Diese Technik bietet eine semiformale Notation für präzise und quantifizierte nichtfunktionale Anforderungen und einen allgemeinen Vorschlag zur Bestimmung von geeigneten Metriken für nichtfunktionale Anforderungen.

Beschreibung:

Nichtfunktionale Anforderungen (NFR) werden in der Praxis der Anforderungsspezifikation oft als qualitative Merkmale behandelt und lediglich mit vagen Formulierungen beschrieben.

Für die adäquate Behandlung der NFRs in den Phasen der Softwareentwicklung, insbesondere Vertragsverhandlung, Testen, Konfigurationsmanagement und Softwaredesign, ist eine präzise Spezifikation von NFRs jedoch unerlässlich.

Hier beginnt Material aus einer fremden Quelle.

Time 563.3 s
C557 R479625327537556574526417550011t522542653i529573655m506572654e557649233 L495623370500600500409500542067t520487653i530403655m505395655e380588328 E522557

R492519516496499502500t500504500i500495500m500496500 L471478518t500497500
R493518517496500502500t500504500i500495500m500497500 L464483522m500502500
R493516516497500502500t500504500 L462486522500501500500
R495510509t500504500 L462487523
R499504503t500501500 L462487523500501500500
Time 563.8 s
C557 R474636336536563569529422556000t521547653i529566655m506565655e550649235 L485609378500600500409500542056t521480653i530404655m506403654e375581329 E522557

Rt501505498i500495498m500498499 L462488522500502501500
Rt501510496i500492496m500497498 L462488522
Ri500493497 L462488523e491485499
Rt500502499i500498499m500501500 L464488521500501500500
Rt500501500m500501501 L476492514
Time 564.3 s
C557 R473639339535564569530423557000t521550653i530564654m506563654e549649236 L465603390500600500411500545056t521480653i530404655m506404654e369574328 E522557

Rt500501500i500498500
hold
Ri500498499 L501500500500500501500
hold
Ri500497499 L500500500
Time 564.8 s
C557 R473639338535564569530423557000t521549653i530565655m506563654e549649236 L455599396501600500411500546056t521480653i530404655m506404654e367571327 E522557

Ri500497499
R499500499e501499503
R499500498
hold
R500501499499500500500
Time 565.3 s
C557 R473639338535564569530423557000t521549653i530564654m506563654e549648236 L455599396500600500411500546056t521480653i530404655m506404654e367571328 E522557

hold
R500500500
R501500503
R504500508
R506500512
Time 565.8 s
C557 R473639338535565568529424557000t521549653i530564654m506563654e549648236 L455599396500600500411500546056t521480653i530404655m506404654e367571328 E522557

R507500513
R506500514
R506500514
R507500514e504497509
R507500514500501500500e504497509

Die Technik Tagging mit Planguage bietet einen Ansatz, um NFRs in einer semiformalen Sprache exakt zu spezifizieren. 

Grundlegende Konzepte

Quantifizierung von nichtfunktionalen Anforderungen

Die Quantifizierung von NFRs umfasst folgende Aspekte:

  • Wahl einer geeigneten Metrik für eine NFR (z.B. Wartbarkeit: mittlere Zeit für das Bugfixing)
  • Operationalisierung der Metrik in ein handhabbares Messverfahren (z.B. systematische Erfassung der Zeit für das Bugfixing)
  • Bestimmung des Soll-Zustandes für die Entwicklung des Systems (z.B. das Bugfixing darf im Mittel nicht länger dauern als einen halben Tag)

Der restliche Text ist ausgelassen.